On the other side of the perforated wall, the qawwals have begun the sama, elevating the vibration of the space, lifting the spirits of devotees and pilgrims, Hindus, Muslims, Christians, Sikhs, agnostics alike, with their evocative lyrics and music. It is the universal spirit of inclusiveness at Sufi shrines that draws thousands, creating a space where differences diminish and a spirit of unity predominates. Music plays a key role in the creation of this harmonious and oftentimes ecstatic ambiance. Steps away from where I stand lies the tomb of eminent poet and musician Amir Khusrau, a beloved disciple of Hazrat Nizamuddin Awliya, and creator of the South Asian qawaali tradition.

“The Chishti Tariqa was absolutely devoted to sama (listening to music). It was their primary practice,” states Pir Zia Inayat-Khan, grandson of Murshid Hazrat Inayat Khan and lineage holder of the Inayati Tariqa. “A major saint of that lineage, Khwajah Qutbuddin Maudud Chishti, qaddas allahu sirrahu, said that there are discoveries in sama that are not to be found in a hundred years of ibadat, or conventional worship…. And Imam Ghazali said there's a truth, haqq, hidden in this world. And it's hidden in this world the same way that fire is hidden in stone. And how do you bring out fire from stone?

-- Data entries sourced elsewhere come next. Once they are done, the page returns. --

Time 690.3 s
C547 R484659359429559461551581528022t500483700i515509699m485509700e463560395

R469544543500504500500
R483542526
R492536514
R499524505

Well, when you strike a flint to steel then a spark flies. So he said that singing and instrumental music together are like flint and steel that spark that flame that then enflames the heart.”

A woman laces her fingers through the marble perforations of the wall. She is sitting cross-legged, her back to Jahanara Begum, facing out towards the shrine of Hazrat Nizamuddin Awliya. Her hair is loose, uncovered. Slowly, she swings her head, this way-that way, hair fanning every which way behind her. She is quiet, lost in a trance-like journey. Another woman sways, rocking side to side and back and forth.

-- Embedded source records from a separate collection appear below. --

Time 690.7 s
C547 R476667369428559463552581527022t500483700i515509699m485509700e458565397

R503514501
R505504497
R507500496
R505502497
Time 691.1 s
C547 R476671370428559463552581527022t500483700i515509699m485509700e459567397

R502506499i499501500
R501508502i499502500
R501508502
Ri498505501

“Sit down,” says a voice from the dark. And so I do, leaning against the entrance wall which has, for some strange reason, rubber wires tied across the open doorway as if to bar entry. “Begum Jahanara is powerful. She relieves all pressures. Just sit and see. But you have to come back again and again.” The woman speaking has her eyes closed. She is about my age, in her forties. Occasionally she lets out a long slow whistle, then resumes a quiet stance.

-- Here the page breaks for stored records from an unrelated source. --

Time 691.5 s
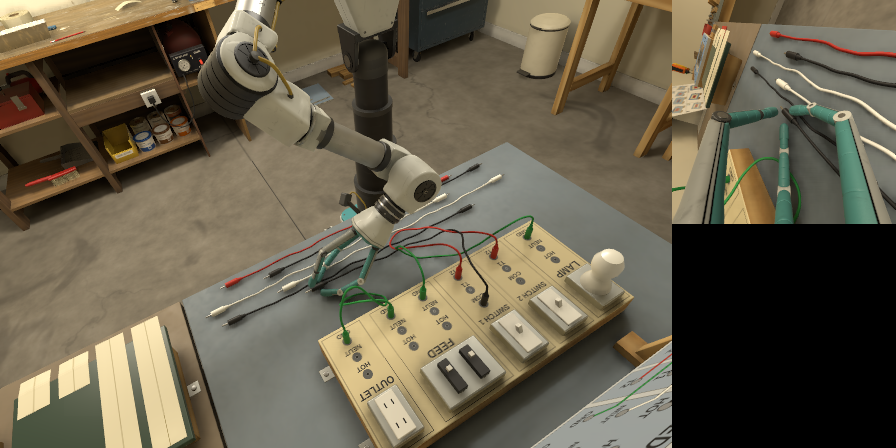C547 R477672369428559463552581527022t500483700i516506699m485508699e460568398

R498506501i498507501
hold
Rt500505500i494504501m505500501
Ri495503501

There is something primal about the intense silence and the moving bodies of the women, even as on the other side of the wall, the music plays out its devotional lyrics of longing, spelling out states of union and separation. Notions of public and private, madness and sanity collapse, as does time. Everywhere there is the fragrance of rose petals and incense. I find peace here, a stillness, amid all the bodies, old, young, crippled, whole. I'm turned inside out, emptied and renewed by the ritual of devotion. An inexplicable, atavisitic impulse. I feel at home in this feeling, this sphere of inner experience, as I'm lifted higher, by the qawwal's music stirring within me. Unnamed-12

I recall passing Lord Krishna's birth place on my drive to Agra, listening to the bells of the first aarti at a roadside temple, on my way to Ajmer and feeling a joy for the chance to set foot on this ancestral land and roam free for those few days. I understand that the legacy my ancestors left for me is not material—the riches of this world vanished like so much sand sifted through fingers—but is certainly more treasured. Breathing the air they breathed, walking the grounds of their former homes, learning the stories of how they lived and conducted themselves in prosperity and adversity, in the face of life's tests and trials—this is the truer inheritance, informing my own way of being in the world. I recognize now why the sea has always been a powerful draw for me. I marvel at how my interest in Sufism was predetermined, a blossoming awake of some vital part of me of which I had but the barest inkling.

It can happen, sometimes, in the swift span of a breath, by merely setting foot on a particular soil or breathing a certain air, that we inherit a pivotal knowledge, of lifetimes passed down. May we, in the near future, cross borders freely and enter the land of our ancestors, to understand the wantonness, wealth, poverty and love that sings in our bones, so that we can
surrender, healing, to the tug of the future.